Implementation of parallel and divide and conquer algorithms in DeFT (LCGTO-DF).

Abstract

The program DeFT is an implementation of Density Functional Theory (DFT). The formalism that is used in this program is the linear combination of gaussian-type-orbitals (LCGTO). In this approach, there exists a method for the variational fitting of the density. Exchange-correlation is fitted on a numerical grid. It is these fitting procedures that reduce the formal scaling of LCGTO-DF to N$\sp3$ from N$\sp4$. The contribution to the total energy from the Coulomb repulsion integrals and the exchange correlation integrals causes the current bottleneck of DFT calculations. The parallelization of the three-centered two electron integrals should lead to improved efficiency. The use of the PVM communication package gives a way to a relatively simple means for transforming serial to parallel code. An advantage of using PVM is that it is portable to a large variety of architectures.
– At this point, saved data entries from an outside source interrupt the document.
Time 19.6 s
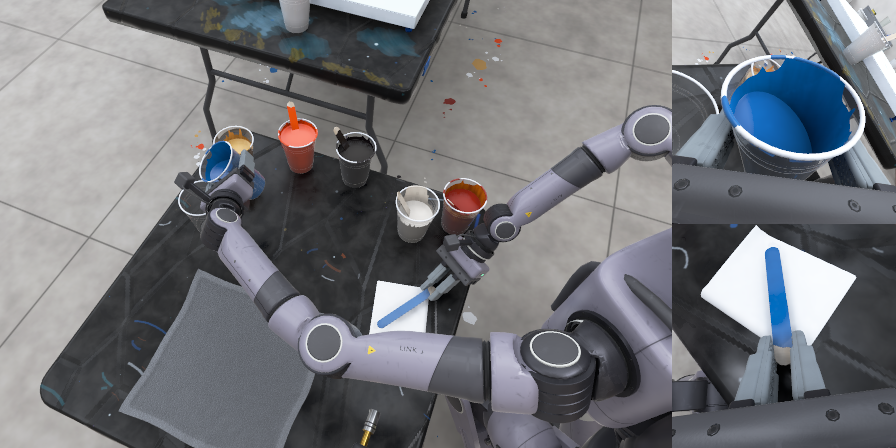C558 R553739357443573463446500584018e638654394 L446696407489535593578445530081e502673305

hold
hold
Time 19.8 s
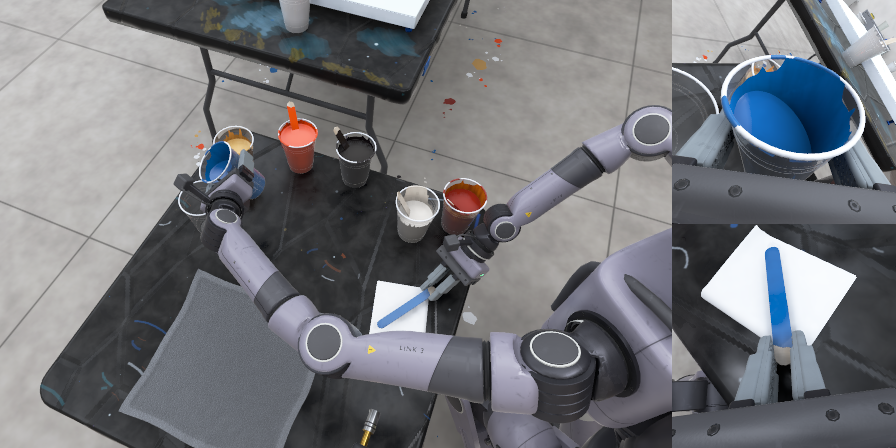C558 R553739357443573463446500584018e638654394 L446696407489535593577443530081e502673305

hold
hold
This allows PVM to act as a harness between clusters of workstations. The parallel implementation of DeFT is discussed. A divide-and-conquer implementation of LCGTO-DF is incorporated in DeFT. The use of Yang's density and density matrix formulations are incorporated into this scheme. The former is used for the fitting of the XC potential while the latter is used for the fitting of the charge density. This type of algorithm should achieve linear scaling for very large systems. Test calculations with the glycine heptapeptide demonstrate the errors to be expected from the introduction of the DAC approach. The use of buffer spaces is also examined in order to reduce the errors introduced by the DAC algorithm.